Legal
Privacy & your data
What we collect, why we collect it, and how to make us stop. Plain English, no dark patterns — written so you can grasp it in five minutes.
Last updated: 9 June 2026
1. Who we are
Hello Amsterdam ("we", "us") is an independent editorial publication based in Amsterdam, the Netherlands. We are the data controller for the personal data processed via this website. Reach us at our contact page.
2. What we collect
- Account data — your name and email when you sign up (email/password, Google, or Apple), plus consent timestamps (privacy and optional marketing).
- Booking data — the service you book, date, time, party size, status, provider reference, and optional notes. Linked to your account, or to your email if you booked as a guest.
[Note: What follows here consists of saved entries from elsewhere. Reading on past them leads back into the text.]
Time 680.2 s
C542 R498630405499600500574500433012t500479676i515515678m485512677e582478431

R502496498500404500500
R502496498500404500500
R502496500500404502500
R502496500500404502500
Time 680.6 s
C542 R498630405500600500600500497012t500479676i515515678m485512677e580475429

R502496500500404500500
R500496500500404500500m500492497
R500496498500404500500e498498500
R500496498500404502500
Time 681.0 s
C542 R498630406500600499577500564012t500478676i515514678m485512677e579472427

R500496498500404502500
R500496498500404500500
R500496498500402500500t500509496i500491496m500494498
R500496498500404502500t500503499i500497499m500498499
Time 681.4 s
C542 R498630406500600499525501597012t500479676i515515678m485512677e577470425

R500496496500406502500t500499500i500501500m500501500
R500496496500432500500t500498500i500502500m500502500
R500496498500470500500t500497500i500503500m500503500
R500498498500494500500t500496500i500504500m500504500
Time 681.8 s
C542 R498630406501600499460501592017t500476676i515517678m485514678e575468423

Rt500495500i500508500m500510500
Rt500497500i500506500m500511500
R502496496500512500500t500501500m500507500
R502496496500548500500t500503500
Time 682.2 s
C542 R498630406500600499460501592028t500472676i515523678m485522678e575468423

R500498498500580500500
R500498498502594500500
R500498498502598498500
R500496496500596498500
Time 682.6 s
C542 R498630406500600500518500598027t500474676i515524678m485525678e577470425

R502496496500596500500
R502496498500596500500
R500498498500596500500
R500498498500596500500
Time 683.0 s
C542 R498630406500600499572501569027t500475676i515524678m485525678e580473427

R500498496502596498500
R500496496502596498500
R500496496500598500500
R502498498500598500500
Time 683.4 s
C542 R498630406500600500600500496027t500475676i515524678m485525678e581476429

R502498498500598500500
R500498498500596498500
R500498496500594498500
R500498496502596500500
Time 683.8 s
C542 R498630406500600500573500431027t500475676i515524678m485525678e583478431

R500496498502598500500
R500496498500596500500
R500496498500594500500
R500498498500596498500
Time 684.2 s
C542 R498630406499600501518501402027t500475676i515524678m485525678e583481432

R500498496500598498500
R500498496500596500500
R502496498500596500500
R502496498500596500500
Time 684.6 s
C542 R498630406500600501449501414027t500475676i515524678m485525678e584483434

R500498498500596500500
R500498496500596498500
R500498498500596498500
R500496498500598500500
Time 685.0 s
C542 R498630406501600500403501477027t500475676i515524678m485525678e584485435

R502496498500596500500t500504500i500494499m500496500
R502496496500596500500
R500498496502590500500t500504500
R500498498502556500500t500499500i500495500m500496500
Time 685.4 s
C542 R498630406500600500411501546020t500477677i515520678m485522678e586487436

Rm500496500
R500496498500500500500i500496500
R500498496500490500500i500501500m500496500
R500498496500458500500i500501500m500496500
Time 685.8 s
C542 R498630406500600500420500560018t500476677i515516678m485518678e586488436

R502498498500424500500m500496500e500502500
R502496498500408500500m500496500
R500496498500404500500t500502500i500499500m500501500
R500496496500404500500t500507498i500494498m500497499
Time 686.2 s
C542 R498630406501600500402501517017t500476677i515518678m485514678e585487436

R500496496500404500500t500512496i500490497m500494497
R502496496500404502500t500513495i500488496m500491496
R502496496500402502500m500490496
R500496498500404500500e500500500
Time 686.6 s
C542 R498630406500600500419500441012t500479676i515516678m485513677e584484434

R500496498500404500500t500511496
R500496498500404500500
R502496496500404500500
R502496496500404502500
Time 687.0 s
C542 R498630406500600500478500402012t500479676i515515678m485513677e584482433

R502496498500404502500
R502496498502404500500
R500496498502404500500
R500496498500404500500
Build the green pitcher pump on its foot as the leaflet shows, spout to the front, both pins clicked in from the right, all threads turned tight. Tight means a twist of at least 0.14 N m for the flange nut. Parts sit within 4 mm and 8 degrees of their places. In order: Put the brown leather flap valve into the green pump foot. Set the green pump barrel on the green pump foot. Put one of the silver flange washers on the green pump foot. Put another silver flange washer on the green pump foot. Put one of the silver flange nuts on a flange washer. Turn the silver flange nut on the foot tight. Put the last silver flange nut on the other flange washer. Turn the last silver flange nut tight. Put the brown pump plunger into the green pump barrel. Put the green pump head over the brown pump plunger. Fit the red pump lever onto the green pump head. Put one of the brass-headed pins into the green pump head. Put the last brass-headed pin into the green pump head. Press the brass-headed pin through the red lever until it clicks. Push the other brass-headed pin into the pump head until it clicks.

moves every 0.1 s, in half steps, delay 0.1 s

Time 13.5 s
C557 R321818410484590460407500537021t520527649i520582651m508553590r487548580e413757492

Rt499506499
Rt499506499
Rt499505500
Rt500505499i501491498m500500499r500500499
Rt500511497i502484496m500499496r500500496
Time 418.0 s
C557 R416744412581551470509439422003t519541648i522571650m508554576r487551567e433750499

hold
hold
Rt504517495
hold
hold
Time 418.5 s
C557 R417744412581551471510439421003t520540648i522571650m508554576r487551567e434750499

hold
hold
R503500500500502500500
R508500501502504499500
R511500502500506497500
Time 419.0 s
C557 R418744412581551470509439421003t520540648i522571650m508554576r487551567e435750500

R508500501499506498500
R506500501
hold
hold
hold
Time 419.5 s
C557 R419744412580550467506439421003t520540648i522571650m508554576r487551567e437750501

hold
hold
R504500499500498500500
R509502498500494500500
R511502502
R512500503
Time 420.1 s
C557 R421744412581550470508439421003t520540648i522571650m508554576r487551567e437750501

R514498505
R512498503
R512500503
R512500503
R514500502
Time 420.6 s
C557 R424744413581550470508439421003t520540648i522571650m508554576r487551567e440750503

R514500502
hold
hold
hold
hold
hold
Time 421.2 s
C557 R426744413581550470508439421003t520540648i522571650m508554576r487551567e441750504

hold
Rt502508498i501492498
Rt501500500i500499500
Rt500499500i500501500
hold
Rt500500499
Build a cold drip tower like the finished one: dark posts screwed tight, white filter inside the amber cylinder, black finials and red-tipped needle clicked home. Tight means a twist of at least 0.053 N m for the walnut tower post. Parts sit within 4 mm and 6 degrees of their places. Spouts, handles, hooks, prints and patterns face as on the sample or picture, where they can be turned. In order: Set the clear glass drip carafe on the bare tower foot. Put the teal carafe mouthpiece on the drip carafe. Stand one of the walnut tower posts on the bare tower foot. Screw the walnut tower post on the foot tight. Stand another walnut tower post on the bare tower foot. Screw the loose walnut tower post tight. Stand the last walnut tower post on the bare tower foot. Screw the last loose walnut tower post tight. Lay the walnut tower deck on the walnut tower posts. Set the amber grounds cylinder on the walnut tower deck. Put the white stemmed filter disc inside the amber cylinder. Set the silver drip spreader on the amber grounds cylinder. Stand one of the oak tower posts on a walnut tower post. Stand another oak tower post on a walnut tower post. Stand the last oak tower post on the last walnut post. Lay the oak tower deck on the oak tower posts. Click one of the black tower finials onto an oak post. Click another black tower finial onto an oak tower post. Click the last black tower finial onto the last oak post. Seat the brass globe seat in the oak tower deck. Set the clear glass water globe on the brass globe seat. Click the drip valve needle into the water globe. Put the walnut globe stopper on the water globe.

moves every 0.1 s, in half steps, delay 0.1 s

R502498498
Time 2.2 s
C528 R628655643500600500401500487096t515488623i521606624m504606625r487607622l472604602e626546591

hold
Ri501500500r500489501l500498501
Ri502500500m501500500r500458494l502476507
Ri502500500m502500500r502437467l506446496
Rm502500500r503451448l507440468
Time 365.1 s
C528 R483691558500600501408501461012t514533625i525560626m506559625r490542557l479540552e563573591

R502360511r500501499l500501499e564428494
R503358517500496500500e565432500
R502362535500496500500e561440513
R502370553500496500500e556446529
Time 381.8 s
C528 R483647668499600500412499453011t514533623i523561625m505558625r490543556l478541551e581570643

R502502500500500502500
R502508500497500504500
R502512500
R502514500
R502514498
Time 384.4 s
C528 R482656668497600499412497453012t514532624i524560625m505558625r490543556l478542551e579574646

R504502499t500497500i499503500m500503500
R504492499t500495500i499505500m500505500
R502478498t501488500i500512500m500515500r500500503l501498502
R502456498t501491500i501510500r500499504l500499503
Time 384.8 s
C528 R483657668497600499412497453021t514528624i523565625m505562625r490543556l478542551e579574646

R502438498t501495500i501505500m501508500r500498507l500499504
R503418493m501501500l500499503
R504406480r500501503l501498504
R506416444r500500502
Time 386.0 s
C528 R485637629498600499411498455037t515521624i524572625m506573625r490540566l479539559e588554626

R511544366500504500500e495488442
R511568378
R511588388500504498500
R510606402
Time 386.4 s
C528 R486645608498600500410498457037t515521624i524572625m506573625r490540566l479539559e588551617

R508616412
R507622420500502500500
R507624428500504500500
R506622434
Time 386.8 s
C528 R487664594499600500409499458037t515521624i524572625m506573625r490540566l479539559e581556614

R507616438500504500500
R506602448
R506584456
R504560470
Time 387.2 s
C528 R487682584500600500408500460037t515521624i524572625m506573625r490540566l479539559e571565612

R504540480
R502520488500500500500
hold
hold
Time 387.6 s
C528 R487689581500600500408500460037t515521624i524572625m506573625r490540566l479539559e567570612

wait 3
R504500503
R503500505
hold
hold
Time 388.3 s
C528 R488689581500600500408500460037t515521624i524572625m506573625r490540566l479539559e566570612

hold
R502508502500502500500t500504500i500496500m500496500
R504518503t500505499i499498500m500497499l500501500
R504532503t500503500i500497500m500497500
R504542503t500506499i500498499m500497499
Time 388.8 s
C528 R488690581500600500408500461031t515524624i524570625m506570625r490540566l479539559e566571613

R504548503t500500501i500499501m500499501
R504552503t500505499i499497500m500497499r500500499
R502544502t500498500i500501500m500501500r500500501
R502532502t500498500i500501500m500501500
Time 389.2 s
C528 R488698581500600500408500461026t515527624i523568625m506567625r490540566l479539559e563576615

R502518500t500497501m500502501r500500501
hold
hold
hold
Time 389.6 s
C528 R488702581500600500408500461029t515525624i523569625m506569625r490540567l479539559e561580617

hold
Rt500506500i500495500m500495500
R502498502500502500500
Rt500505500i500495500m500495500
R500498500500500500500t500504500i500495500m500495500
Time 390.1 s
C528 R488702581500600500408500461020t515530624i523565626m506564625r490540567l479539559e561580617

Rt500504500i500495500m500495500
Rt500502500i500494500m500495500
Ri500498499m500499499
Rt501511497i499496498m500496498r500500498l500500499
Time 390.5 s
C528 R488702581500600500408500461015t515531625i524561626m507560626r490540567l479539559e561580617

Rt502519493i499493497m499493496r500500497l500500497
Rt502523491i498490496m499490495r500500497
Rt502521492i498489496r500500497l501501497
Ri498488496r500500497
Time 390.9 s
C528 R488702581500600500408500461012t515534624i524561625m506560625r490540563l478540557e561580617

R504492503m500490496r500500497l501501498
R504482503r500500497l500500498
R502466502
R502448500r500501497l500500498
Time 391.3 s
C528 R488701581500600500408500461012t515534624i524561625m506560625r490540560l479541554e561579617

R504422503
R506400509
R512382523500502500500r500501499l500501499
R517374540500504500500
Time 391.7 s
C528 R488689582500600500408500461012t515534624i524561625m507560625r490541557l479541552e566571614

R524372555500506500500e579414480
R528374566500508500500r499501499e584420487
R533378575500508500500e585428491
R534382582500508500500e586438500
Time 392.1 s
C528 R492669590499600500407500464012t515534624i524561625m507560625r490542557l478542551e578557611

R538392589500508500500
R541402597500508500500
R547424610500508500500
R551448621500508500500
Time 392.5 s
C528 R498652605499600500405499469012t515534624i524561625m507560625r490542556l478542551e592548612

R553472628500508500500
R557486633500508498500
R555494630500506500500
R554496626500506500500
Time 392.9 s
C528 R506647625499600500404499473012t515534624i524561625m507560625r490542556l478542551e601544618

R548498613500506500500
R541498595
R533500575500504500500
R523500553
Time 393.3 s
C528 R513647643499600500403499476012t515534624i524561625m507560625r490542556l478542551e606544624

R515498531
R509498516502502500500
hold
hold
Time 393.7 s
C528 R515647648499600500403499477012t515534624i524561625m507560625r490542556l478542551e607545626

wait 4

- Usage data — anonymised page views, referrer, country (city-level), device class. Aggregate only.
- Newsletter data — email address you submit voluntarily, plus open/click metadata.
- Contact data — anything you send us by email when you reach out.
- Cookies — consent state, age-verification (18+ for After Dark), and session cookies needed for sign-in.
3. Purposes & legal bases (GDPR)
- Contract (art. 6(1)(b)) — to create and operate your account, process your booking requests, and let you manage them in "My Amsterdam".
- Consent (art. 6(1)(a)) — analytics, non-essential cookies, and marketing emails.
- Legitimate interest (art. 6(1)(f)) — security, fraud and abuse prevention, basic anonymous usage measurement, and rate limiting on guest bookings.
- Legal obligation (art. 6(1)(c)) — keeping limited records to comply with applicable law.
4. Third parties (processors & partners)
- Supabase (hosting, database, authentication) — EU region. Stores account, profile, booking and consent data on our behalf under a Data Processing Agreement.
- Resend (transactional email) — delivers sign-up confirmations, password resets and booking notifications.
- Booking partners — when you start a booking on a partner-powered listing, the relevant data (e.g. date, party size, contact) is shared with that partner so they can confirm the reservation. Examples include TheFork for restaurants and GetYourGuide for attractions. Their own privacy policies apply once you leave our site.
- Analytics provider — anonymised, aggregated traffic measurement.
We do not sell personal data. We only share what is necessary to perform the service.
5. Retention
- Account & profile: until you delete your account.
- Bookings: 24 months after the booking date, then deleted or anonymised.
- Consent timestamps: kept as long as the account exists, to prove the consent was given.
- Newsletter: until you unsubscribe.
- Analytics: 14 months. Contact emails: 24 months. Cookies: as described on the cookie policy.
6. Your rights
Under the GDPR you have the right to access, rectify, erase, restrict or port your data, and to object to processing or withdraw consent. From the My Amsterdam dashboard you can download all your data (JSON export) and permanently delete your account at any time. You can also email us and we will act within 30 days. You may complain to the Dutch DPA (Autoriteit Persoonsgegevens).
7. International transfers
Our primary infrastructure is located in the EU. Where a processor transfers data outside the EEA, we rely on the European Commission's Standard Contractual Clauses.
8. Changes
We update this policy when our practices change. The date at the top reflects the last revision.
In one line
Your data, your call — we keep only what we need, no longer.